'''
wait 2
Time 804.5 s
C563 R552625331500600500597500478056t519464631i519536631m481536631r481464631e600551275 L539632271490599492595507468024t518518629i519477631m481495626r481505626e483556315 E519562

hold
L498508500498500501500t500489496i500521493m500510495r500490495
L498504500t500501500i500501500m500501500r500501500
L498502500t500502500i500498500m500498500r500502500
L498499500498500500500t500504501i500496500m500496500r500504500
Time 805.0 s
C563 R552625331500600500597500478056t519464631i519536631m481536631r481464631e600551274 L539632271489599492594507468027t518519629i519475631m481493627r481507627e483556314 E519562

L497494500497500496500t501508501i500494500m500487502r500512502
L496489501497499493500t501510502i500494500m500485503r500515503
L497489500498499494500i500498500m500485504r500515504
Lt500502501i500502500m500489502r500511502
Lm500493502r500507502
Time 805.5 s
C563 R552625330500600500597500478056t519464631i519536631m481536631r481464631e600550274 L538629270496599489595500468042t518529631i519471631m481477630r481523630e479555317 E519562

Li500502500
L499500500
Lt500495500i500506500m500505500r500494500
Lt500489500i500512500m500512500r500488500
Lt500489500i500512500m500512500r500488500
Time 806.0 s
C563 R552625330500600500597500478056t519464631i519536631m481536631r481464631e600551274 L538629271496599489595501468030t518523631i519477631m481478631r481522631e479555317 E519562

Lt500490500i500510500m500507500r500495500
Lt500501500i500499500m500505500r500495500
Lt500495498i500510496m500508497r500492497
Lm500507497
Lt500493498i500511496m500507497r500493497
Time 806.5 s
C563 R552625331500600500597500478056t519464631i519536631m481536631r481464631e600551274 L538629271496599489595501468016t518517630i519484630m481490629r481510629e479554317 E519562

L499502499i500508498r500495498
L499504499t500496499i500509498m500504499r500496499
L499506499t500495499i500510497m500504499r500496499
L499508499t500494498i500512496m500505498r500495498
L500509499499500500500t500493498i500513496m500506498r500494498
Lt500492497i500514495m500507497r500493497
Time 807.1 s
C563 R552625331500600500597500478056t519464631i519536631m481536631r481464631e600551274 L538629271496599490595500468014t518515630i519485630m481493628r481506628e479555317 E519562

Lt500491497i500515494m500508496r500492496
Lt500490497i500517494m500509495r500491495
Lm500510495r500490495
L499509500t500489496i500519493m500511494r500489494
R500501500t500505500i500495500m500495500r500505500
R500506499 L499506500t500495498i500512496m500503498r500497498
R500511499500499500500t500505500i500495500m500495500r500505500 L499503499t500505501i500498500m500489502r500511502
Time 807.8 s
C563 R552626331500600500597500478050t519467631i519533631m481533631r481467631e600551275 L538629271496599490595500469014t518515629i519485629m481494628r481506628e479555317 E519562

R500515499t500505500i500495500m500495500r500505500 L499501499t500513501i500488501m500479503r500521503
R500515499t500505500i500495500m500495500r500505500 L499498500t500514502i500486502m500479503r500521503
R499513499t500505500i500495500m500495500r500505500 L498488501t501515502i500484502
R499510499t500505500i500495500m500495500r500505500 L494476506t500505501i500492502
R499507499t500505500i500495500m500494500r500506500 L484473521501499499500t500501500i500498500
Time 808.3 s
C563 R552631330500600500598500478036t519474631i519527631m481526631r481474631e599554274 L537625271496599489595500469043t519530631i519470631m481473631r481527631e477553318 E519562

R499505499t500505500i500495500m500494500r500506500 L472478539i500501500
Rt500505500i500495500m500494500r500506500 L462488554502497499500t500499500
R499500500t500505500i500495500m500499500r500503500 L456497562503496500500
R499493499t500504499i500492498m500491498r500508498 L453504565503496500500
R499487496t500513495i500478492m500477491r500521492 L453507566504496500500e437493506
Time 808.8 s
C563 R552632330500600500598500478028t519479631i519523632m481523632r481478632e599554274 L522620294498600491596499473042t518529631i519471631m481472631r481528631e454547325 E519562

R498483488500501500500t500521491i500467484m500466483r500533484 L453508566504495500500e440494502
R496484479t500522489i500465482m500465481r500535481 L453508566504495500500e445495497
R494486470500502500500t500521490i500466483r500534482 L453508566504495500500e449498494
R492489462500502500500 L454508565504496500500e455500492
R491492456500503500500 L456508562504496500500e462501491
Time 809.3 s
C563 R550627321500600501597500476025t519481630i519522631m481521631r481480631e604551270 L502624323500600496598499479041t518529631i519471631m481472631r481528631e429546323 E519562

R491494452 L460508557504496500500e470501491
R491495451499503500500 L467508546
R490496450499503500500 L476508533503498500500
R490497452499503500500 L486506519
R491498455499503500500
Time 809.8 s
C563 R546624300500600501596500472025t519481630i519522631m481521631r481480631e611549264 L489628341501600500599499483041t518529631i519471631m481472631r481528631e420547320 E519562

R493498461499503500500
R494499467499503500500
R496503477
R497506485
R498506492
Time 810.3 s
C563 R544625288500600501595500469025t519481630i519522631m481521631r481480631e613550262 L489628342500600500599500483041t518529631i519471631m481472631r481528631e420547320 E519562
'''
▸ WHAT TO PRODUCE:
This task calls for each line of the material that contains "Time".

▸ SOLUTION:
Time 804.5 s
Time 805.0 s
Time 805.5 s
Time 806.0 s
Time 806.5 s
Time 807.1 s
Time 807.8 s
Time 808.3 s
Time 808.8 s
Time 809.3 s
Time 809.8 s
Time 810.3 s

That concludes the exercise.